Unlike Gaia in Asimov's novel the integrated ecological systems that we call Gaia will resolve the matter-with or without human consent or intervention. The result is often catastrophic damage. If enough of the organization survives, the rebuilding stage (that almost inevitably requires multiples of the cost that would have been required for prevention) will be considered. New leadership (also almost inevitable!) is given the responsibility of repairing the damage and guarding against future catastrophes. This marks the beginning of the second scenario when people are supposed to "choose" between leadership alternatives analogous to those presented in Asimov's Foundation's Edge.
 
The new leaders will have to work under a severe handicap as their efforts to deviate too far from the behaviors and attitudes that led to the original catastrophes will almost inevitably be hampered by face saving strategies of those who survived the first catastrophe and by individuals and corporate cultures that supported by conflicting paradigms. Once again Gaia may resolve the problem. To minimize the number of times Gaia will have to resolve the problems before individuals and organization choose to emulate Gaia's integrated systems was the reason for the creation of psychohistory.
 
A Personal Matrix in a "New Reality"
A real-life example, hurricane Katrina, a natural catastrophe that went to land in the Gulf area of Southern U.S.A. in 2005 serves as a prototype of Gaia's resolutions of psychohistoric problems. The day before the hurricane hit a cable TV station in Denmark aired a program where an expert described the degree of preparation and the potential for disaster. He explained how the horrific damage caused by a previous hurricane, Andrew, had prompted experts to draw up scenarios for a most probable attack in New Orleans.
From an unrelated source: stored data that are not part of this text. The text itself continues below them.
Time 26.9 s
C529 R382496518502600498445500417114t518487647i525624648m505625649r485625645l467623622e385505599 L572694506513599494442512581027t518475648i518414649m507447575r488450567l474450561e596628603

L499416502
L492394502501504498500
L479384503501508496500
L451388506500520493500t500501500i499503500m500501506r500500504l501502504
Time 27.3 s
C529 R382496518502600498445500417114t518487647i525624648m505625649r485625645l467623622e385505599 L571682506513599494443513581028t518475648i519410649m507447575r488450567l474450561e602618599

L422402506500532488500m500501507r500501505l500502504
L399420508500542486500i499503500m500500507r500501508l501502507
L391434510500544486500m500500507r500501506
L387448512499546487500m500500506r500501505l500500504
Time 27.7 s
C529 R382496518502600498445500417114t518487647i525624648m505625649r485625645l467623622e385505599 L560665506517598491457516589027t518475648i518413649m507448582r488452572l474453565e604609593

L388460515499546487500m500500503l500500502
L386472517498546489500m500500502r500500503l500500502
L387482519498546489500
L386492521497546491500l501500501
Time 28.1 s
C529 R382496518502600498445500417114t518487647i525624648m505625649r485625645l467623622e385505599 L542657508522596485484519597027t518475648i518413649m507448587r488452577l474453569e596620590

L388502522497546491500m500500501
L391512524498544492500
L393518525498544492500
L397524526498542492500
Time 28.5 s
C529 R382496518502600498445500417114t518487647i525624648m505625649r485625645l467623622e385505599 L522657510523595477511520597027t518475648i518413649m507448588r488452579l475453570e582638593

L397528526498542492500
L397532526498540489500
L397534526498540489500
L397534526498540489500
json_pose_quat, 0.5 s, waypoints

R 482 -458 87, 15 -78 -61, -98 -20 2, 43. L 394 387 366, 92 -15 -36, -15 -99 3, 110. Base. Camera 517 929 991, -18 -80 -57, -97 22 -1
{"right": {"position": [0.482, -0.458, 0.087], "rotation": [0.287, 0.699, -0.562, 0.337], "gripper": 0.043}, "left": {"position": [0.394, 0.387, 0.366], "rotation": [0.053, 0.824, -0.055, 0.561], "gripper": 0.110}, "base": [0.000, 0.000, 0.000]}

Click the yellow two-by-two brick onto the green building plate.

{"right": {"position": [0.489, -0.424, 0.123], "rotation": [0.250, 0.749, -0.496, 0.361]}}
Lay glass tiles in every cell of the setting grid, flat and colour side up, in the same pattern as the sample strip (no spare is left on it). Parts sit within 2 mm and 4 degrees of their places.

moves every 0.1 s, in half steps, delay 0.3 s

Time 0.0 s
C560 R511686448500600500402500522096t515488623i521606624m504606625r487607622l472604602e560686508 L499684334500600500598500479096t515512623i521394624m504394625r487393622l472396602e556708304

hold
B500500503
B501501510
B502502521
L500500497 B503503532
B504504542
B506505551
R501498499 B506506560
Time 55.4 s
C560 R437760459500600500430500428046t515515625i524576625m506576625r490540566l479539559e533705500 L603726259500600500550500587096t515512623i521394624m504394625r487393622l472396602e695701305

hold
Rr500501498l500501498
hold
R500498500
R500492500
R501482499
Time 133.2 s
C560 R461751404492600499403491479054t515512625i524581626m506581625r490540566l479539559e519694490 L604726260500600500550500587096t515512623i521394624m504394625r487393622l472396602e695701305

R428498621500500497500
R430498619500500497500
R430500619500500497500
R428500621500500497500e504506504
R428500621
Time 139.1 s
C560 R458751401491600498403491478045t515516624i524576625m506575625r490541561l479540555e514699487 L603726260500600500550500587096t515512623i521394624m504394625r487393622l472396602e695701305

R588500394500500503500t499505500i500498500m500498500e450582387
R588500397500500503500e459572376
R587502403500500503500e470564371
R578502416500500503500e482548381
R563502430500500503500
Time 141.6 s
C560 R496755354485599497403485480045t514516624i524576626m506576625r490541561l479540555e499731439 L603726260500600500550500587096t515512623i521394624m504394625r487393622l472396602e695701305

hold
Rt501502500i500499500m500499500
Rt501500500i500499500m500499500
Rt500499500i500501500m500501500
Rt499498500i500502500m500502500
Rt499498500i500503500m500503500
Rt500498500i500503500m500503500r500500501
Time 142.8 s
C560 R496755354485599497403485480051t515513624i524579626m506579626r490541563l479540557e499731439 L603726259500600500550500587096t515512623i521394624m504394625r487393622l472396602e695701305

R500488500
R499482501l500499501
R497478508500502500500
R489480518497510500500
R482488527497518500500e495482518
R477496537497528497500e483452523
Despite plans discussed years in advance and several days warning the worst case scenario that the experts described occurred. And a large city in the most technically advanced nation on the planet was reduced to a state of bureaucratic anarchy while the nation's response was judged by the rest of the world to be on a par with that of a third world nation that would be able to command far fewer resources. Ignoring advice that would cost about twelve billion dollars to implement led to damage that would require hundreds of billions to repair.
 
Of primary interest to psychohistorians are the reasons why it is easier for leaders to raise the hundreds of billions after the disaster than it is to raise twelve billions before. Prevention as well as an optimal response required construction of a heterogeneous matrix of people, communication networks and machines. The requirements demand that the system be defined and designed in the twilight zone between fantasy and reality. Facilitators, rather than leaders, would be part of a matrix that would have to include a diversity and variety of personnel that would resemble those necessary for the launch of a space satellite. In addition to people with personalities and machines with characteristics that behave in conventional ways there would have to be special cybernetic systems that think like humans, humans that think like machines and cyborg like combinations necessary for coordinating the diverse parts so that they become an integrated system-a focused, open, heterogeneous network.
 
Of course psychohistorians realize that despite the availability of resources, the demands of designing and constructing such a system are far too great for organizations that have not yet constructed efficient methods of controlling traffic of any sort. Psychohistory's primary role is to define the major problems of an age and to determine action and critical time windows when action must be taken in order to prevent or repair catastrophes. A personal understanding of how Gaia will resolve the problems is the essential first step.